Christmas craziness is behind us and the New Year is ahead of us. Today’s interview is a friend of mine from my local RWA Chapter, Carolina Romance Writers. Allow me to introduce you to Sandy Bruney. Sandy, welcome to Teatime Romance. Tell us about yourself.
Hi, everyone. I live in North Carolina, having moved here from Pennsylvania some 35 years ago. The only time I miss snow is at Christmas. My husband and I have three sons, two daughters-in-law, and three grandchildren. And a varying number of cats. When not writing, I am reading. I haunt the library as well as search online for “deals” for my Nook and iPad.

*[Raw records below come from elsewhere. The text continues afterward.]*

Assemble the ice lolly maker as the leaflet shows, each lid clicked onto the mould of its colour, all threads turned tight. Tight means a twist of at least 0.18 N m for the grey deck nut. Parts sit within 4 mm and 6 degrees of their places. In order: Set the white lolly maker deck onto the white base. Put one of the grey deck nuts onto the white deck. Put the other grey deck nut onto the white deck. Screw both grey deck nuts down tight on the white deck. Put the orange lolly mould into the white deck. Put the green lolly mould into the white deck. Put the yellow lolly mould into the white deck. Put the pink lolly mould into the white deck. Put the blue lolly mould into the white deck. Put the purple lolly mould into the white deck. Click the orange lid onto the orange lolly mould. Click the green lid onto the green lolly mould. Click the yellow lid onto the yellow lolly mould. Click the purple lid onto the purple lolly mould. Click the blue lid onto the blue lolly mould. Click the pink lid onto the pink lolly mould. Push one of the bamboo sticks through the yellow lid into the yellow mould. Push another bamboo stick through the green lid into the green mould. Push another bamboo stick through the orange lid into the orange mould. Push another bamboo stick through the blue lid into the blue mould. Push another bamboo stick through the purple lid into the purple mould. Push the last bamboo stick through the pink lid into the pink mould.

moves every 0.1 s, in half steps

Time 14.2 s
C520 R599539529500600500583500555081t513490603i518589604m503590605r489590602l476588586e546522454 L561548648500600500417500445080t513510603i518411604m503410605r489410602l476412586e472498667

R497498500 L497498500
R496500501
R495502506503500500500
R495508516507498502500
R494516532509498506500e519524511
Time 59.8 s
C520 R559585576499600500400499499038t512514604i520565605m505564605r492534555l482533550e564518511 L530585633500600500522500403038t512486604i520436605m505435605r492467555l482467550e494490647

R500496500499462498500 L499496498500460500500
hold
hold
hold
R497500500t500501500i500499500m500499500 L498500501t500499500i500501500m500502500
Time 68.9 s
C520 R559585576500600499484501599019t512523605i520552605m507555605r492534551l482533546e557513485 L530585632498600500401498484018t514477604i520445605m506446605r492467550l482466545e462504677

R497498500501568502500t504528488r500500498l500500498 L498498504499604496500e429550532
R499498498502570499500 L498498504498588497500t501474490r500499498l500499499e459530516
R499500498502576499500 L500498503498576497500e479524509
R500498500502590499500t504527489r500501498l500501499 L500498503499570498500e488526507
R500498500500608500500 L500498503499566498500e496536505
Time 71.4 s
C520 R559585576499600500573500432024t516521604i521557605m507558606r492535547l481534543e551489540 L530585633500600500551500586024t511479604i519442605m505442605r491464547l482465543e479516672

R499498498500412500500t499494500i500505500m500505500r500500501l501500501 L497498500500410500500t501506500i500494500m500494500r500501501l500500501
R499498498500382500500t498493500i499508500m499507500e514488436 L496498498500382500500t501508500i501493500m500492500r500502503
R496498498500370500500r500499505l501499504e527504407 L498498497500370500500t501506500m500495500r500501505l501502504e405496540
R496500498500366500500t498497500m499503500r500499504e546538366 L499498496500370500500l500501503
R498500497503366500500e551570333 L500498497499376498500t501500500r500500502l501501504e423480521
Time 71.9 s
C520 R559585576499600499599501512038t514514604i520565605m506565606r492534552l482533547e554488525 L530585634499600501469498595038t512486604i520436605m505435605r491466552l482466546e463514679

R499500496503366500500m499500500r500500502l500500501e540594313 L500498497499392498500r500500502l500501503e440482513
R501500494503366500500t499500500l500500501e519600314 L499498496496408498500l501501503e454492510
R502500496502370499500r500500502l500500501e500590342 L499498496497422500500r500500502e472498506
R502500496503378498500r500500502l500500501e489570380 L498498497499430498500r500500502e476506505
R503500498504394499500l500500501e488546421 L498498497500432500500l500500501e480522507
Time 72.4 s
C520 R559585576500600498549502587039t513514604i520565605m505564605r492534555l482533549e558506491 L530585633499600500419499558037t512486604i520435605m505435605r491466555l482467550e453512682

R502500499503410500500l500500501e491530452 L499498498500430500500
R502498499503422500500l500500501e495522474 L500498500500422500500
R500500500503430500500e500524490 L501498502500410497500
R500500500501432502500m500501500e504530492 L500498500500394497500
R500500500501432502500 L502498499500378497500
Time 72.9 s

I love writing about the close friendships of women and how they help each other get through hard times—sickness, loss of a job, loss of a spouse, aging—things that come to all of us, although hopefully not all at once! Although the premise sounds sad, I try to make the stories positive and have a happy ending.
You’ve recently published a book that’s a bit different from your previous ones. Tell us about “The Almost Bride.”
“The Almost Bride” is a little different from my first two novels. Lily doesn’t realize she has a problem and doesn’t want to be helped by her well-meaning best friend. She has nursed her resentment toward her sister for so long it is difficult for her to admit she might possibly be wrong. When she does, she opens herself up to new relationships—and a new love. I guess you could call it a “coming of age” story except that the heroine is in her thirties. A late bloomer.
What inspires you to write your stories? Where do you get your ideas?
My stories all begin with a “what if?” In “Angels Unaware,” I wondered how I would have managed throughout my treatment for breast cancer if my husband hadn’t been so supportive. In the story, Kat’s husband can’t take the changes in her body and leaves her. “The Lunch Club” came from hearing my mother tell about her lunch group—wonderful ladies who met just to eat and catch up with each others lives. If anyone missed the lunch, they all checked up on her to make sure she was all right.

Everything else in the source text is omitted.